Nota seis: Nunca dormir antes da uma da manhã.
Naquela cidade que todos adoravam pelo simples fato de adorarem, todas as famílias que lá compravam e vendiam, para cuidar de outras futuras famílias, sempre recebiam como sucessoras duas crianças gêmeas, um menino e uma menina, que assim que cresciam ajudavam seus velhos pais a deitarem e os divertiam com viagens caras e desnecessárias; sempre foi assim e nunca deixou de ser.
Agrela e Dogrilo nasceram do útero da família Amarela, tendo seus cordões umbilicais cortados pelas mãos da mesma. Os dois dormiam e acordavam no mesmo quarto, este era grande, e todas as manhãs a única empregada arrumava-o, se ela não o fizesse os gêmeos nunca cairiam no sono, eles foram mimados e criados sobre a mesa de uma família rica, e a empregada sabia disso.

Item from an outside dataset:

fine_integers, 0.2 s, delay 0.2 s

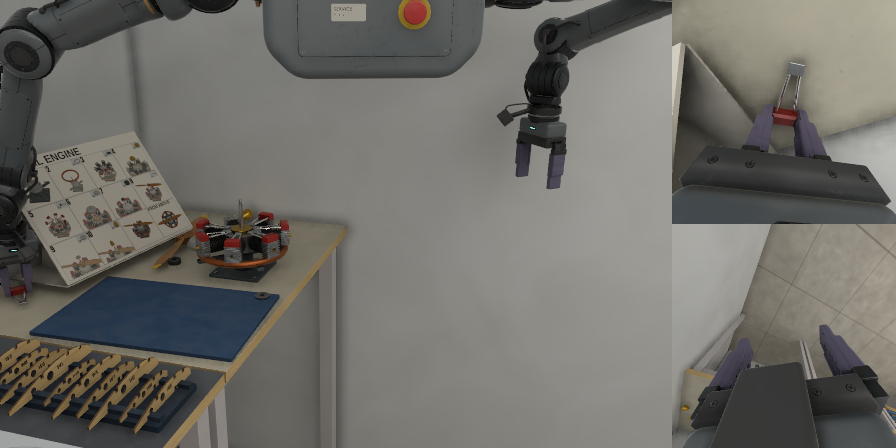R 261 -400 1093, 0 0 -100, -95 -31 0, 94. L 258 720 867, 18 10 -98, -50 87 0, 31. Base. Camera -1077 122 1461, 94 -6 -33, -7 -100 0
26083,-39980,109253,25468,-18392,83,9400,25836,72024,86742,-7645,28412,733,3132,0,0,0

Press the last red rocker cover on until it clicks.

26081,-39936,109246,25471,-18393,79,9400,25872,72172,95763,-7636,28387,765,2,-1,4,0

Certa noite, escura como todas as outras que subiram ao céu já abandonado pela luz, Agrela e Dogrilo foram colocados na cama muito cedo, isto gerou muita revolta nos dois, que se recusaram a piscar por todo o resto noite. Na manhã seguinte, a empregada abriu a porta do quarto e vislumbrou os gêmeos em pé sobre a cama, com os olhos vermelhos quase saltados para fora; ela, brava como era, avisou os dois que se não dormissem nem uma hora durante o dia, o Amordecredo iria ensinar-lhes uma lição que os fariam se arrepender de não ter obedecido a empregada. Agrela e Dogrilo, mimados como foram criados, passaram o dia inteiro brincando no quintal da casa dos Amarelos, demonstrando que não se importavam com qualquer coisa que a emprega os dissesse.
À noite, dessa vez muito mais negra e assustadora que a do dia anterior, a empregada os mandou para o quarto e se ofereceu para fechar a porta deste, ela foi puxando a maçaneta muito devagar para provocar um ranger no chão que era arranhado pela porta; quando o silêncio retornou ao quarto, a empregada sussurrou alto com o intuito de os irmãos escutarem:
- O Amordecredo odeia o gemer do chão – E a porta se fechou muito rápido.
No momento que o bater da porta fez um eco por todas as quinas do quarto, uma criatura pálido, na beira do albinismo, entrou ferozmente pela janela, há quebrando em milhares de mais milhares cacos de vidro, e caminhou até a frente da cama onde as crianças dormiam; o monstro parecia ter mais de três metros, ele tinha um crânio enorme, muito maior que o resto do corpo, seus braços eram curtos e suas pernas extremamente longas, o tronco era pequeno, dando um aspecto similar a um aracnídeo à criatura. Seu cabelo era liso e comprido, preto e bonito. Agrela e Dogrilo se espantaram com o pulo que o monstro fez da janela, suas peles se esbranquiçaram, os deixando mais assustadores que a própria criatura. O Amordecredo subiu na cama e engatinhou lentamente até o meio das duas crianças, pesando o cobertor, ao chegar perto dos rostos aterrorizados dos irmãos, a criatura jogou para o lado sua longa franja, esnobando seus olhos atentos e grandes, e disse com uma voz rouca e calma:
- Escutem com muita atenção, há partir deste nosso encontro noturno, toda vez que vocês ousarem abrir os olhos depois da meia noite, vocês me enxergarão na frente desta cama, os observando por toda a madrugada e manhã. Então, é melhor que vocês mantenham as pálpebras fechadas por todo o resto desta noite, e que tratem de dormir depois que a lua chegar ao topo do céu, se não eu voltarei a aterrorizá-los.
O Amordecredo, depois que fechou a sua espessa boca, pisoteou os cacos de vidro e saiu pela janela.
Na manhã seguinte, a empregada preparou um gostoso café da manhã para Agrela e Dogrilo, e tratou de levar a eles, que ainda dormiam em suas camas. Quando esta abriu a porta, mirou de canto a janela quebrada e fingiu não ter percebido, ela se sentou na ponta da cama e largou sobre o cobertor a bandeja com o desjejum. A empregada cutucou os pés dos gêmeos e forçou algumas frases de bom dia. Os dois, ainda pálidos, negaram abrir os olhos.